Sobota, dzień filmów, płyty przygotowane do oglądania jednak gdy już miałem odpalić pierwszy, usłyszałem ciche pukanie. Kiedy je otworzyłem była za nimi młoda kobieta. Długowłosa brunetka o atrakcyjnej figurze ze spuszczonym wzrokiem, coś wymamrotała jednak zbyt cicho by doleciało do mych uszu. Następnie popatrzyła na mnie a jej lico było niczym fioletowa plama. Poprosiłem ją do środka a kiedy szła zauważyłem iż kuleje. Wprowadziłem się do tego mieszkania jakieś dwa dni temu i jeszcze nie do końca się rozpakowałem nie mówiąc już o poznaniu sąsiadów ale wydaje mi się iż gdzieś widziałem tę kobietę. Zaproponowałem kobiecie coś do picia oraz tabletki przeciwbólowe. Przyjęła lekarstwa oraz herbatę a następnie odpowiadając na moje pytania powoli mówiła kto jej to zrobił. Po skończonej rozmowie udało mi się ją namówić iż sen jej pomoże, starałem się być przekonujący. Zaprowadziłem ją do sypialni gdzie ułożyła się na łóżku i po chwili zasnęła.

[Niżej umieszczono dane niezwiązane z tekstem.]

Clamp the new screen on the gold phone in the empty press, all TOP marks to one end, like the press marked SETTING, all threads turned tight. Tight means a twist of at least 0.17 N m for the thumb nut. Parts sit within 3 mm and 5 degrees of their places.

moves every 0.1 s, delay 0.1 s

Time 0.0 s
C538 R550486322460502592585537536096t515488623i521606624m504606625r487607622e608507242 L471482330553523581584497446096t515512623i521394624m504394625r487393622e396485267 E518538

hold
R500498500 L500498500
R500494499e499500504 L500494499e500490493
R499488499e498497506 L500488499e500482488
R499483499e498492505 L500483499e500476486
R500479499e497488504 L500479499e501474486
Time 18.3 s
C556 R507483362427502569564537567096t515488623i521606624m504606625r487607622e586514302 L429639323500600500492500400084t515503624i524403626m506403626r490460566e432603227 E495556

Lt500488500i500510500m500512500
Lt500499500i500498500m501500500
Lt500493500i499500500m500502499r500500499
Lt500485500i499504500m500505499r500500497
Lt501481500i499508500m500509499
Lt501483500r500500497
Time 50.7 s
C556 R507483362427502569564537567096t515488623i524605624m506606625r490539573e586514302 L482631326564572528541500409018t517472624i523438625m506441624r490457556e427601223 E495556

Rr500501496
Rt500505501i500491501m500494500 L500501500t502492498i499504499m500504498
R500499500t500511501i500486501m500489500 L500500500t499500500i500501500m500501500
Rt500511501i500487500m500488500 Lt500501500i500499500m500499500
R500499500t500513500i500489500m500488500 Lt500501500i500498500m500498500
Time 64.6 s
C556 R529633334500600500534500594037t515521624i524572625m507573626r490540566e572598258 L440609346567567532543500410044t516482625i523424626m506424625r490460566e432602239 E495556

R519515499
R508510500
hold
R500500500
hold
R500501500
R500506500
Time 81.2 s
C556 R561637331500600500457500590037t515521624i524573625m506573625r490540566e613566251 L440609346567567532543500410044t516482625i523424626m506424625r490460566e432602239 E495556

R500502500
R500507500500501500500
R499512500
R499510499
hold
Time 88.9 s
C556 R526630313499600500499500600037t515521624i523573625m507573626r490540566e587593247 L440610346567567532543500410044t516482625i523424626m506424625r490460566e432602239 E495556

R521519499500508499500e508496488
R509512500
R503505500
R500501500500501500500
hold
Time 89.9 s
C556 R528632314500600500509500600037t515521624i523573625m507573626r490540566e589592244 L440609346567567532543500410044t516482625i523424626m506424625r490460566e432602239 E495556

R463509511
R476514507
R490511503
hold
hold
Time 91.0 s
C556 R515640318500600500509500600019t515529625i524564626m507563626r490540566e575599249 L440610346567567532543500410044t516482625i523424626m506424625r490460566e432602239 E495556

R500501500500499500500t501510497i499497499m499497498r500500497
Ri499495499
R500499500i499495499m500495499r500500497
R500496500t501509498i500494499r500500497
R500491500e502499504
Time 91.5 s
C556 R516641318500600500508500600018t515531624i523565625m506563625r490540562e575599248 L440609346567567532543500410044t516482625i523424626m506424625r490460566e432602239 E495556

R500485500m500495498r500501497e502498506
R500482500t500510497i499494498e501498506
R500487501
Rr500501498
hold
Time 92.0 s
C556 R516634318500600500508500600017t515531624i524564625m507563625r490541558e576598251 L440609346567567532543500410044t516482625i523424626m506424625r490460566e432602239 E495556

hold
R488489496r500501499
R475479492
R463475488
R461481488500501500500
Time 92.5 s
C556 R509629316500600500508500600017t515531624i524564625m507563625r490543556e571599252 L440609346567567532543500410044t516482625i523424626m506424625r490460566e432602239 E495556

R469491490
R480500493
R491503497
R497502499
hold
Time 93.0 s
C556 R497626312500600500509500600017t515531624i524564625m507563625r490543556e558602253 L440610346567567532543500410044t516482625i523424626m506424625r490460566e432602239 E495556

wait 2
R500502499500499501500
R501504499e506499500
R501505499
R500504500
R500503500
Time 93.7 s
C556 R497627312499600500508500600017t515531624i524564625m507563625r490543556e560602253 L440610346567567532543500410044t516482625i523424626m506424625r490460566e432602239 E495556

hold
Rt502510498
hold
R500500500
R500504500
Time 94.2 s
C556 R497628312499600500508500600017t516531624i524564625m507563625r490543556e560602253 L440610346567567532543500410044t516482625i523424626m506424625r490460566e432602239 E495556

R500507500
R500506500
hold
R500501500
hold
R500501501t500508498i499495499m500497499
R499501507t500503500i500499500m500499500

Stałem tak nad nią przez chwilę układając sobie wszystko po czym wyszedłem z mieszkania do tego gdzie przebywał jej oprawca. Już na korytarzu przed drzwiami mieszkania wyczuwałem wyraźny zapach alkoholu, gdzie tam alkoholu, zwykły najtańszy winiak. Drzwi były uchylone a kiedy przekroczyłem próg mieszkania zapach stał się tak intensywny, że zakręciło mi się w głowie. Po krótkich poszukiwaniach znalazłem mężczyznę siedzącemu a właściwie półleżącego w fotelu a pod nim leżały trzy butelki i cztery albo pięć puszek, widocznie kończył się jego sen ponieważ otworzył oczy i popatrzył na mnie po czym powiedział.
- A co ty tu kurwa robisz?
- Już nigdy nie podniesiesz ręki na swoją córkę. - oświadczyłem przezwyciężając mdłości spowodowane jego oddechem.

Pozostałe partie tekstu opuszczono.